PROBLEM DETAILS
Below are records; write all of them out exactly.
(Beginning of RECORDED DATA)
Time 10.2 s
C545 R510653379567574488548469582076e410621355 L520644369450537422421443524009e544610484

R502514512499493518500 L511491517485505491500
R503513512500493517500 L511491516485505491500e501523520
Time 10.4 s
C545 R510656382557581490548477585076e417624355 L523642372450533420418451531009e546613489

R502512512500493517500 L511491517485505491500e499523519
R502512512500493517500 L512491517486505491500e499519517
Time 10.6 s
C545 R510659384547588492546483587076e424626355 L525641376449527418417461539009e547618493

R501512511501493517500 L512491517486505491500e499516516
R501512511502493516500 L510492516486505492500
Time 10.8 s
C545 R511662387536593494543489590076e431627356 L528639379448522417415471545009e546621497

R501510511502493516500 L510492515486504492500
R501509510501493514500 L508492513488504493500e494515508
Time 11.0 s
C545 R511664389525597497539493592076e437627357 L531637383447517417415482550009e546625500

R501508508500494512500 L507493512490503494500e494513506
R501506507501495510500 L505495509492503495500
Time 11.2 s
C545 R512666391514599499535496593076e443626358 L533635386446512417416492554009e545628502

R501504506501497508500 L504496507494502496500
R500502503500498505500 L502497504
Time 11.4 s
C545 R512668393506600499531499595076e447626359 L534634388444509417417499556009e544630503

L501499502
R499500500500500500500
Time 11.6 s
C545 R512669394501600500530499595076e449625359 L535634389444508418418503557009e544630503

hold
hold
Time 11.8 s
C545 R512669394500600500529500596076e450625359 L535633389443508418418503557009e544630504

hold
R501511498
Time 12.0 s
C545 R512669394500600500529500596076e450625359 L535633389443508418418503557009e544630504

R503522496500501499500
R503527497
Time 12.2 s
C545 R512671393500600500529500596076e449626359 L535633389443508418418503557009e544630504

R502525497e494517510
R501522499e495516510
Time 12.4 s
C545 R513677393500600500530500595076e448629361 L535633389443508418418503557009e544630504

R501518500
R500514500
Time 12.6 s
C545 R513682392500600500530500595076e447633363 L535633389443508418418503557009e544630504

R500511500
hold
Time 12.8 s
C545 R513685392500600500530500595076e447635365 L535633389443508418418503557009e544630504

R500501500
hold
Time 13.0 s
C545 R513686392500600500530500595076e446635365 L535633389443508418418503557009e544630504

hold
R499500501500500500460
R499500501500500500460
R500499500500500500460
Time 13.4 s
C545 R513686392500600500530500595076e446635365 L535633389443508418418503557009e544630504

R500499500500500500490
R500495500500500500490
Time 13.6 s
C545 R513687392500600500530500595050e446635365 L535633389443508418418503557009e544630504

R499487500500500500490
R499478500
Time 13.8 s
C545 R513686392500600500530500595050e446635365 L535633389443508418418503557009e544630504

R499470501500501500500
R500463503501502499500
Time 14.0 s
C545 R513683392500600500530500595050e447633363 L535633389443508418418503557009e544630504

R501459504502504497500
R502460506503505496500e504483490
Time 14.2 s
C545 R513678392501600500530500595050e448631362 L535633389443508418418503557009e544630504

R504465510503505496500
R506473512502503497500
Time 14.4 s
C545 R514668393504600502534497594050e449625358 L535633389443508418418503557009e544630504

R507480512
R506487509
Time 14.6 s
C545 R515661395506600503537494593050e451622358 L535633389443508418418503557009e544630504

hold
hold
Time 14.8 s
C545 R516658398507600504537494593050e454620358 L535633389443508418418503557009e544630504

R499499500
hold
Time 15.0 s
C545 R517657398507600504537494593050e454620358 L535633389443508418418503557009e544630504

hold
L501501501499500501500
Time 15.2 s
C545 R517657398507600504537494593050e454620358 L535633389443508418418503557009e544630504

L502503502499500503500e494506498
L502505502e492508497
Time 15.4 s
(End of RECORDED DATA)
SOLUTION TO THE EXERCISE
Time 10.2 s
C545 R510653379567574488548469582076e410621355 L520644369450537422421443524009e544610484

R502514512499493518500 L511491517485505491500
R503513512500493517500 L511491516485505491500e501523520
Time 10.4 s
C545 R510656382557581490548477585076e417624355 L523642372450533420418451531009e546613489

R502512512500493517500 L511491517485505491500e499523519
R502512512500493517500 L512491517486505491500e499519517
Time 10.6 s
C545 R510659384547588492546483587076e424626355 L525641376449527418417461539009e547618493

R501512511501493517500 L512491517486505491500e499516516
R501512511502493516500 L510492516486505492500
Time 10.8 s
C545 R511662387536593494543489590076e431627356 L528639379448522417415471545009e546621497

R501510511502493516500 L510492515486504492500
R501509510501493514500 L508492513488504493500e494515508
Time 11.0 s
C545 R511664389525597497539493592076e437627357 L531637383447517417415482550009e546625500

R501508508500494512500 L507493512490503494500e494513506
R501506507501495510500 L505495509492503495500
Time 11.2 s
C545 R512666391514599499535496593076e443626358 L533635386446512417416492554009e545628502

R501504506501497508500 L504496507494502496500
R500502503500498505500 L502497504
Time 11.4 s
C545 R512668393506600499531499595076e447626359 L534634388444509417417499556009e544630503

L501499502
R499500500500500500500
Time 11.6 s
C545 R512669394501600500530499595076e449625359 L535634389444508418418503557009e544630503

hold
hold
Time 11.8 s
C545 R512669394500600500529500596076e450625359 L535633389443508418418503557009e544630504

hold
R501511498
Time 12.0 s
C545 R512669394500600500529500596076e450625359 L535633389443508418418503557009e544630504

R503522496500501499500
R503527497
Time 12.2 s
C545 R512671393500600500529500596076e449626359 L535633389443508418418503557009e544630504

R502525497e494517510
R501522499e495516510
Time 12.4 s
C545 R513677393500600500530500595076e448629361 L535633389443508418418503557009e544630504

R501518500
R500514500
Time 12.6 s
C545 R513682392500600500530500595076e447633363 L535633389443508418418503557009e544630504

R500511500
hold
Time 12.8 s
C545 R513685392500600500530500595076e447635365 L535633389443508418418503557009e544630504

R500501500
hold
Time 13.0 s
C545 R513686392500600500530500595076e446635365 L535633389443508418418503557009e544630504

hold
R499500501500500500460
R499500501500500500460
R500499500500500500460
Time 13.4 s
C545 R513686392500600500530500595076e446635365 L535633389443508418418503557009e544630504

R500499500500500500490
R500495500500500500490
Time 13.6 s
C545 R513687392500600500530500595050e446635365 L535633389443508418418503557009e544630504

R499487500500500500490
R499478500
Time 13.8 s
C545 R513686392500600500530500595050e446635365 L535633389443508418418503557009e544630504

R499470501500501500500
R500463503501502499500
Time 14.0 s
C545 R513683392500600500530500595050e447633363 L535633389443508418418503557009e544630504

R501459504502504497500
R502460506503505496500e504483490
Time 14.2 s
C545 R513678392501600500530500595050e448631362 L535633389443508418418503557009e544630504

R504465510503505496500
R506473512502503497500
Time 14.4 s
C545 R514668393504600502534497594050e449625358 L535633389443508418418503557009e544630504

R507480512
R506487509
Time 14.6 s
C545 R515661395506600503537494593050e451622358 L535633389443508418418503557009e544630504

hold
hold
Time 14.8 s
C545 R516658398507600504537494593050e454620358 L535633389443508418418503557009e544630504

R499499500
hold
Time 15.0 s
C545 R517657398507600504537494593050e454620358 L535633389443508418418503557009e544630504

hold
L501501501499500501500
Time 15.2 s
C545 R517657398507600504537494593050e454620358 L535633389443508418418503557009e544630504

L502503502499500503500e494506498
L502505502e492508497
Time 15.4 s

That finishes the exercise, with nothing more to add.